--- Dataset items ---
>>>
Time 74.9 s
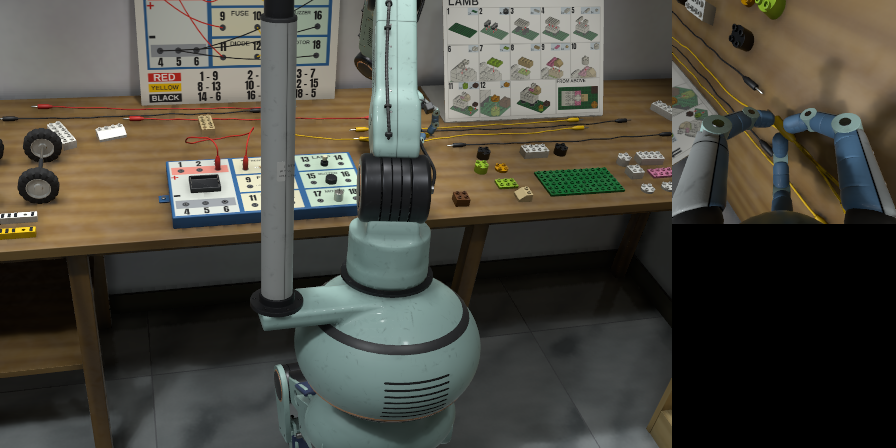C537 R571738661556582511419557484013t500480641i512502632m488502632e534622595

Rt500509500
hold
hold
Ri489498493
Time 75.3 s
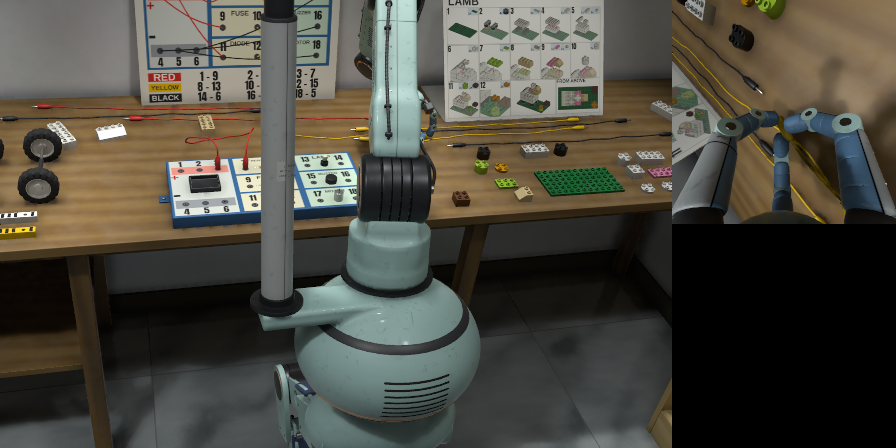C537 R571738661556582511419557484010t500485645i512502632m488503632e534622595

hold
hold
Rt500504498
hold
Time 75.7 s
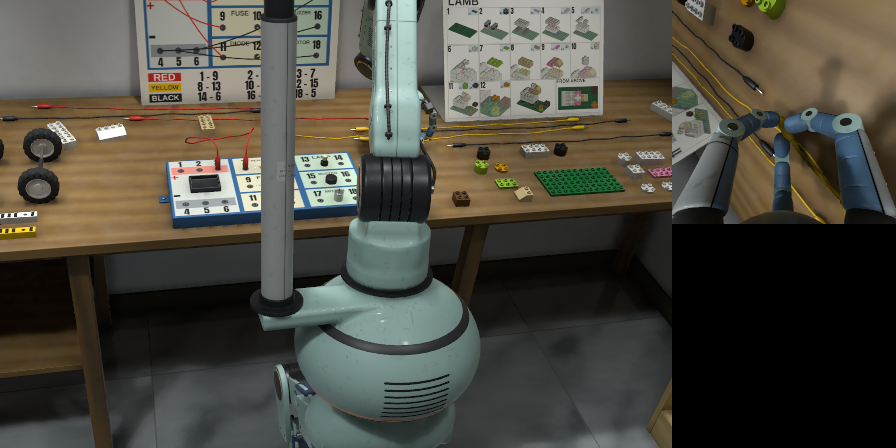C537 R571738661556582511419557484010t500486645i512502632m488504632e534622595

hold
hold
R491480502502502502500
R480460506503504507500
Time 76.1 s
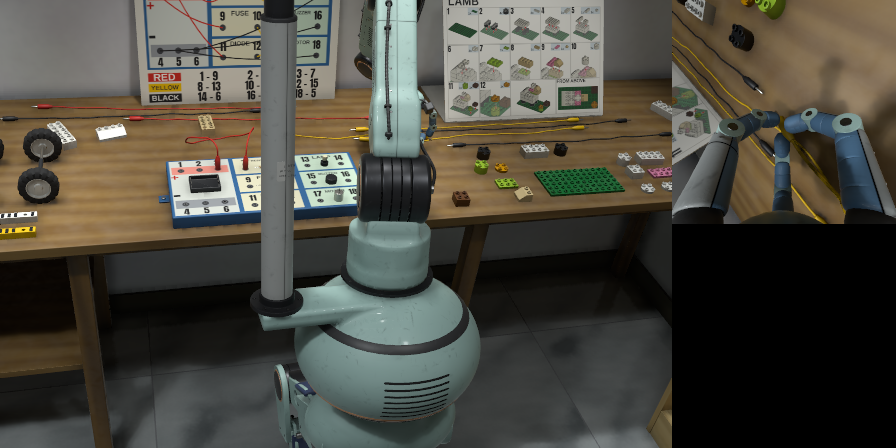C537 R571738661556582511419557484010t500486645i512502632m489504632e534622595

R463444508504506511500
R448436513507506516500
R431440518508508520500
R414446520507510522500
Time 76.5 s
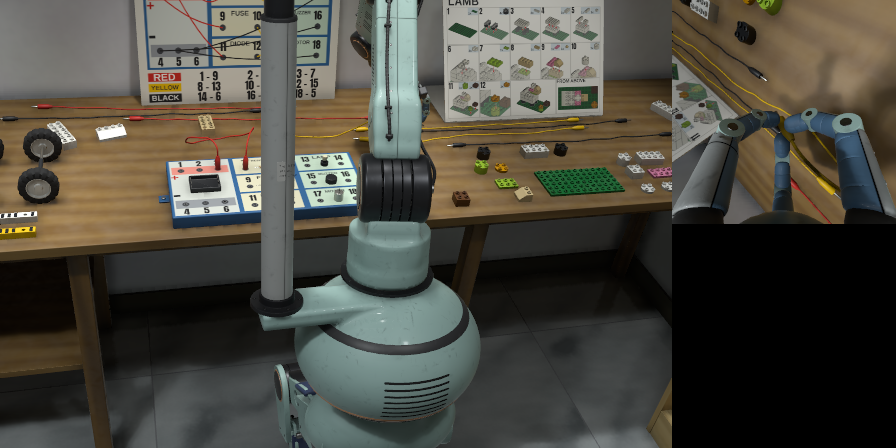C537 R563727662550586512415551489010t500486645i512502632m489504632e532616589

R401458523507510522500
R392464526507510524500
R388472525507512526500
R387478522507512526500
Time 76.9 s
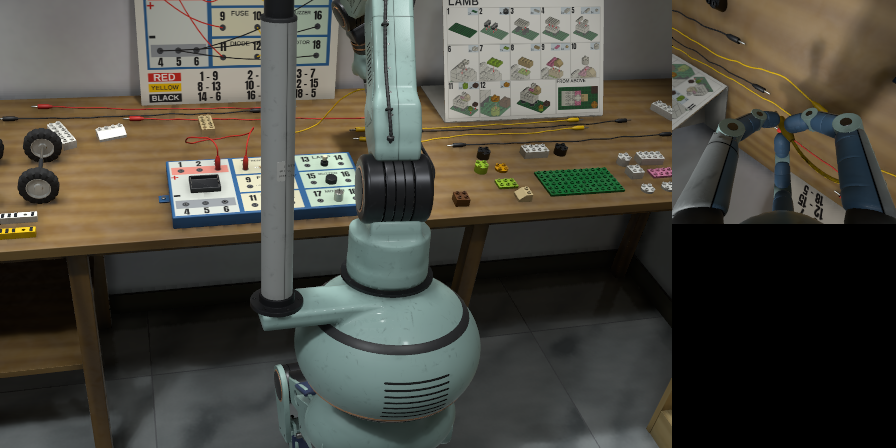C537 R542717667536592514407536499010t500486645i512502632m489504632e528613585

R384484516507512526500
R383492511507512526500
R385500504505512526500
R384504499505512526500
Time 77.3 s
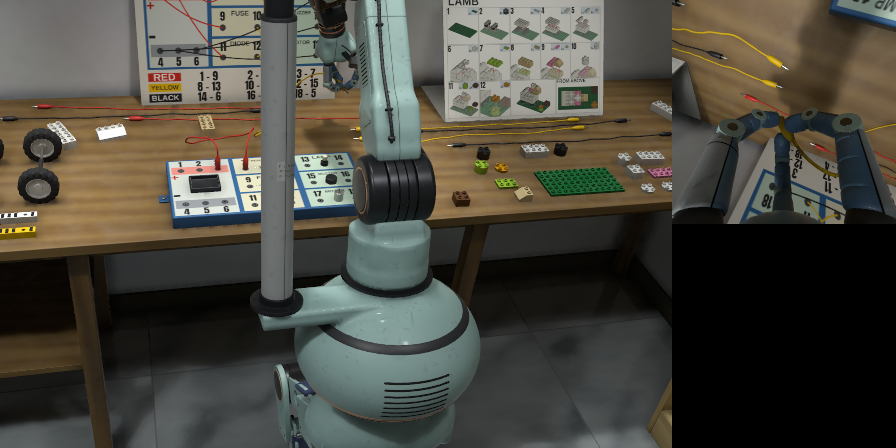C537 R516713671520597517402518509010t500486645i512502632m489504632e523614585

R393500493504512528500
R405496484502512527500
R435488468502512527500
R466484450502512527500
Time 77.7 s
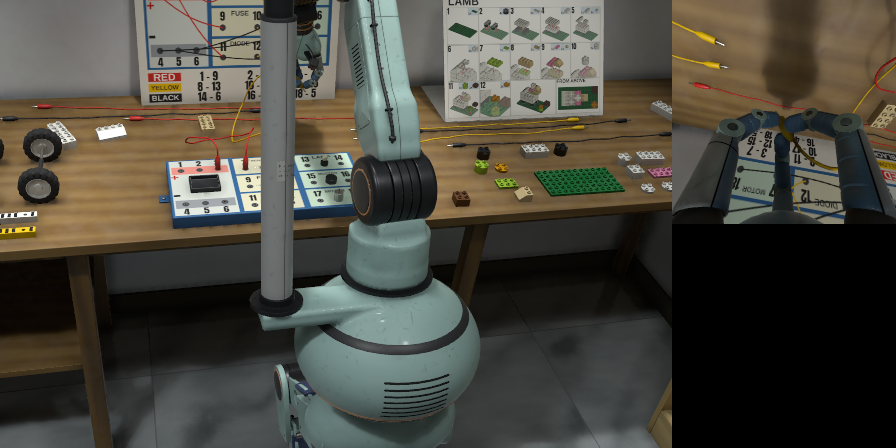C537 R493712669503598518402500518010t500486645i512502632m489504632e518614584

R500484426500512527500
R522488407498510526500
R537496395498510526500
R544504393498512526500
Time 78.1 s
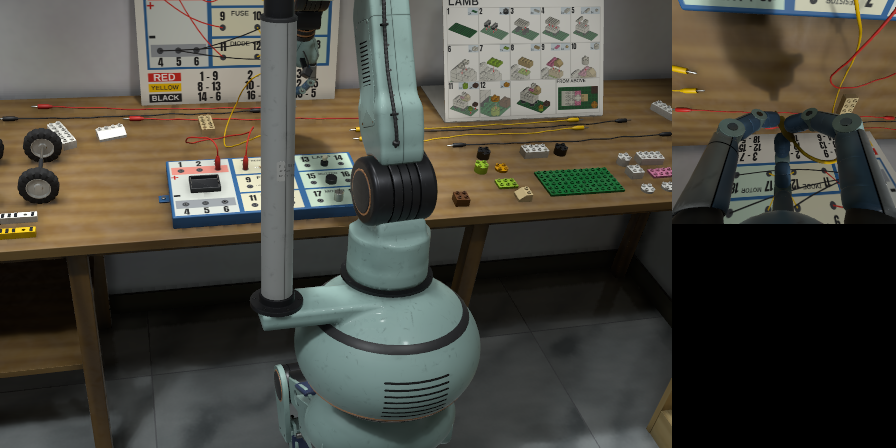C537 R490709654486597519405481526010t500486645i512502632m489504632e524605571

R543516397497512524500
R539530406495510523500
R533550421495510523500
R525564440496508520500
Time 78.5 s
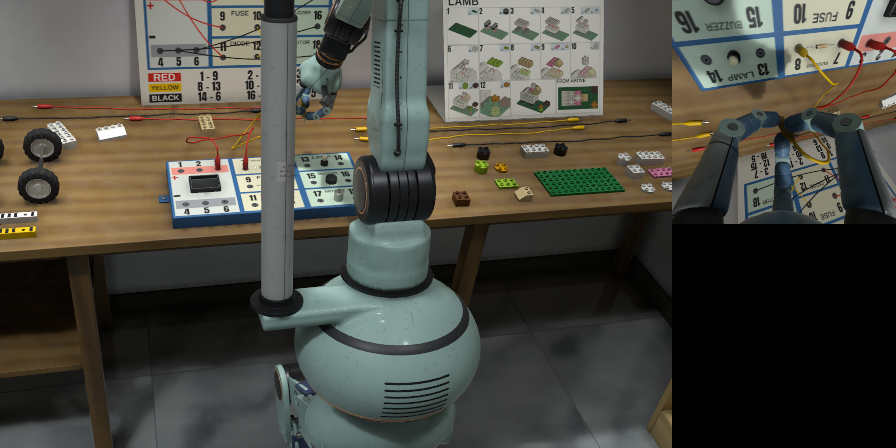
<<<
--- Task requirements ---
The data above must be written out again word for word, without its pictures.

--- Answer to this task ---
Time 74.9 s
C537 R571738661556582511419557484013t500480641i512502632m488502632e534622595

Rt500509500
hold
hold
Ri489498493
Time 75.3 s
C537 R571738661556582511419557484010t500485645i512502632m488503632e534622595

hold
hold
Rt500504498
hold
Time 75.7 s
C537 R571738661556582511419557484010t500486645i512502632m488504632e534622595

hold
hold
R491480502502502502500
R480460506503504507500
Time 76.1 s
C537 R571738661556582511419557484010t500486645i512502632m489504632e534622595

R463444508504506511500
R448436513507506516500
R431440518508508520500
R414446520507510522500
Time 76.5 s
C537 R563727662550586512415551489010t500486645i512502632m489504632e532616589

R401458523507510522500
R392464526507510524500
R388472525507512526500
R387478522507512526500
Time 76.9 s
C537 R542717667536592514407536499010t500486645i512502632m489504632e528613585

R384484516507512526500
R383492511507512526500
R385500504505512526500
R384504499505512526500
Time 77.3 s
C537 R516713671520597517402518509010t500486645i512502632m489504632e523614585

R393500493504512528500
R405496484502512527500
R435488468502512527500
R466484450502512527500
Time 77.7 s
C537 R493712669503598518402500518010t500486645i512502632m489504632e518614584

R500484426500512527500
R522488407498510526500
R537496395498510526500
R544504393498512526500
Time 78.1 s
C537 R490709654486597519405481526010t500486645i512502632m489504632e524605571

R543516397497512524500
R539530406495510523500
R533550421495510523500
R525564440496508520500
Time 78.5 s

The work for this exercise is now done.